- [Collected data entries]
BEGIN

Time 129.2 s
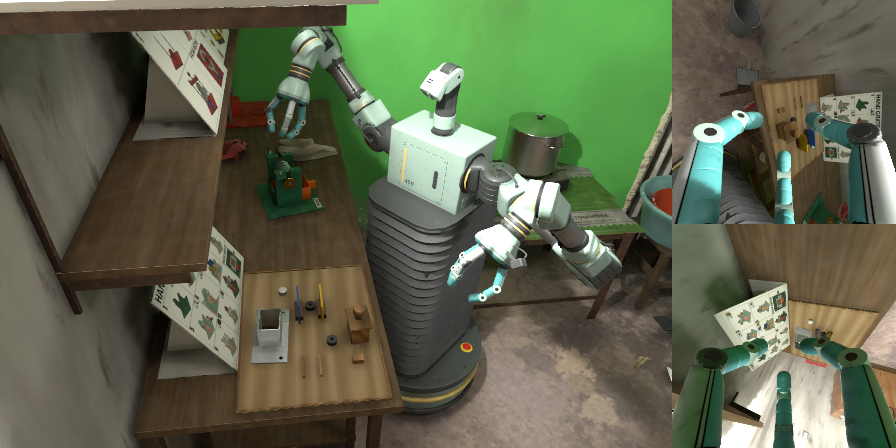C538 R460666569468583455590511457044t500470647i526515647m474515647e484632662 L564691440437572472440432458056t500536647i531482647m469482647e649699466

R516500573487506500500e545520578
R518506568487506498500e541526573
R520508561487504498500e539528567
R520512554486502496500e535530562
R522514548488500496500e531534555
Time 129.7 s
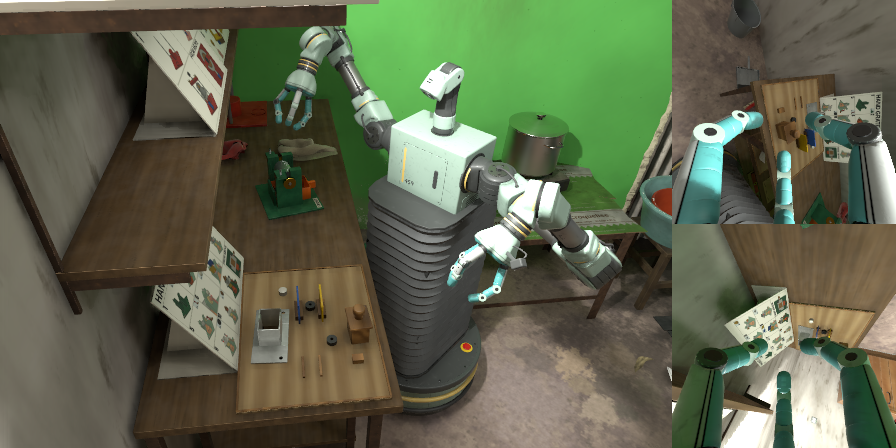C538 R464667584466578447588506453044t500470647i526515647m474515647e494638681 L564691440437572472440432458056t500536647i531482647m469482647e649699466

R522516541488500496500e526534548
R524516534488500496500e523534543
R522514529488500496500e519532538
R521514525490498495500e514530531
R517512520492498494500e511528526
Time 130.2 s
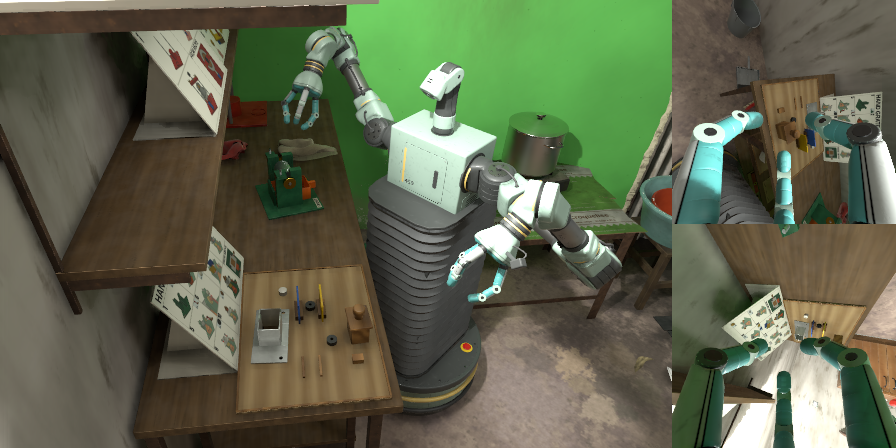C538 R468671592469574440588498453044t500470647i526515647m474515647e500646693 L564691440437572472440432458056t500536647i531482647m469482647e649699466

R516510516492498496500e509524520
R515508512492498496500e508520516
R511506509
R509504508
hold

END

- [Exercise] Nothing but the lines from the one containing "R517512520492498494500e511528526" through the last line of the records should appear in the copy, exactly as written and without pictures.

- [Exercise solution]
R517512520492498494500e511528526
Time 130.2 s
C538 R468671592469574440588498453044t500470647i526515647m474515647e500646693 L564691440437572472440432458056t500536647i531482647m469482647e649699466

R516510516492498496500e509524520
R515508512492498496500e508520516
R511506509
R509504508
hold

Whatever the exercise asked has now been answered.